As wonderful as it is to see underdogs play above their heads and challenge favorites (see Algeria-Germany, Switzerland-Argentina etc), if I don't have a bias I am often rooting for the favorite, in my heart of hearts. Why is this, I wonder?
At first glance you could say that it's a conservative impulse, that I want the established order to triumph, because it provides certainty in an uncertain world. And maybe there's some of that.
But what I really think/feel is this. If I like the player, and, for example, in the absence of a lot of negative stories I find it hard not to like Lionel Messi (he's cute, he celebrates goals and victories in a seemingly genuine way), then I want them to succeed. Or, rather, I want them not to fail, because I identify with them and the burden of expectations that they carry. I feel bad for them when they fail.

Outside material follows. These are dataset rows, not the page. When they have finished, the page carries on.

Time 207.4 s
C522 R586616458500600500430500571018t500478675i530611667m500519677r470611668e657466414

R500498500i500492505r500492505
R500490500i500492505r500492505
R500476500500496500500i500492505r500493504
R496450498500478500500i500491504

For sure, when someone is eliminated from a major tournament, be it March Madness, Champions League or the World Cup (and those are the only ones I really think of as major), there is a finality to a loss that makes it poignant to watch anyone once they have been eliminated -- excepting those teams and players one can genuinely dislike (Duke, Louisville, Italy, or the Dutch playing the way they played against Spain in 2010). When you watch a UAB or a or an Algeria or a Ghana get knocked out, it's sad, but you know they played hard and it's a genuine achievement to have been there.
But at the end of the day, I have a mild bias towards the favorite, because I hate to see people fail, because I identify with them too strongly.